Marshall Meyer Exhibit“I have no right to be silent in the face of injustice!” Rabbi Marshall T. Meyer said in a sermon delivered at his alma mater, Dartmouth University, in 1991. “I cannot dare to hide in my garden when people scream in pain! Nor can you, whether you are conservative or liberal, rightist or leftist or centrist. . . . That’s one of the reasons to be an activist.”

An ordinary American whose extraordinary convictions, faith, and impetuous personality impelled him to become a leading human rights activist during Argentina’s Dirty War (1976-1983), Meyer (who passed away in 1993) left not only a legacy of faith and teachings to his students and congregations, but also a compelling model of how a person of faith can embrace activism as a central part of their religious life.

The exhibit consists of 12 stunning banners, each of which incorporates materials culled from Meyer’s personal papers, held by the Human Rights Archive at the Rubenstein Library, including intimate family photos, moving letters from prisoners, original artwork, internal government memos, and rare human rights publications.

The exhibit has been on display at the Organization of American States in Washington, D.C., as well as B’nai Jeshurun and the Jewish Theological Seminary, both in New York City—all places where Meyer studied or worked. Wherever the exhibit has traveled, it has inspired not only an admiration of Meyer’s work but also community dialogue about faith, activism, and human rights.

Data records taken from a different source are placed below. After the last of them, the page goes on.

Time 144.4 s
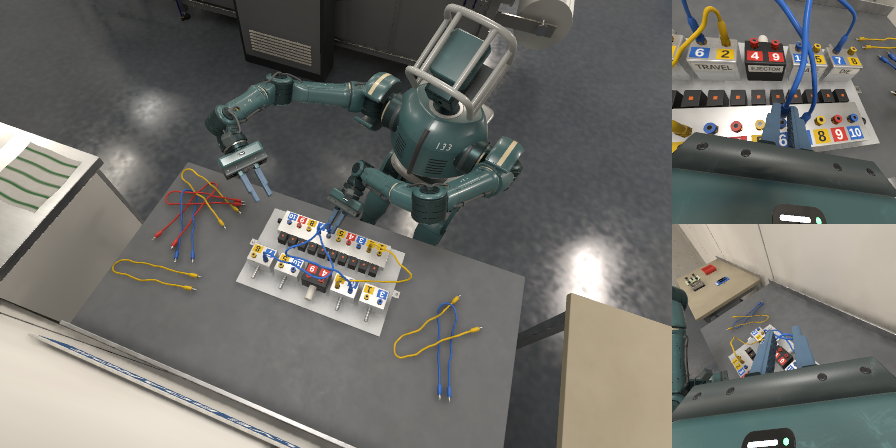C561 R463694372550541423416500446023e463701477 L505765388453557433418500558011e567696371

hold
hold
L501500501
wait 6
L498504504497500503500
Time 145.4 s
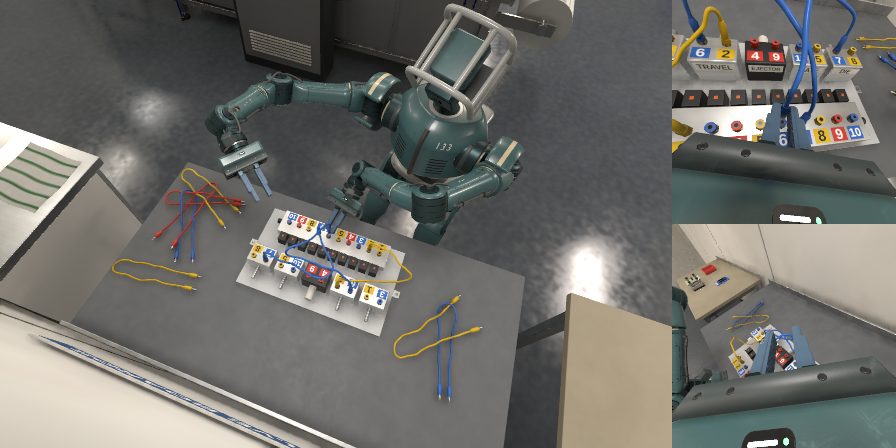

The exhibit text was prepared by Katharine French Fuller, a graduate student in Duke’s History Department, under the supervision of Patrick Stawski, Human Rights Archivist. The design was executed by Pam Chastain and James Jarvis of Pam Chastain Design. The exhibit is funded by the generosity of an anonymous donor and is a joint project of the Human Rights Archive at the Rubenstein Library, the Duke Human Rights Center, and Duke’s Center for Jewish Studies.

An on-line version of the exhibit is also available.

Opening Celebration for “I Have No Right to Be Silent”

Date: Monday, October 3, 2011
Time: 5:30 PM
Location: Goodson Chapel, Duke University Divinity School (map and directions)
Contact Information: Patrick Stawski, 919-660-5823 or patrick.stawski(at)duke.edu

The exhibit opening will include comments by Gabriel Meyer, social activist and Marshall Meyer’s son, as well as a performance of sacred Ladino music by the Jewish Chorale of the Triangle. Among the singers is Meyer’s nephew, Professor Eric Meyers, Bernice & Morton Lerner Professor of Center for Jewish Studies and Religion and the Director of the Center for Jewish Studies. A reception will follow outside the Goodson Chapel.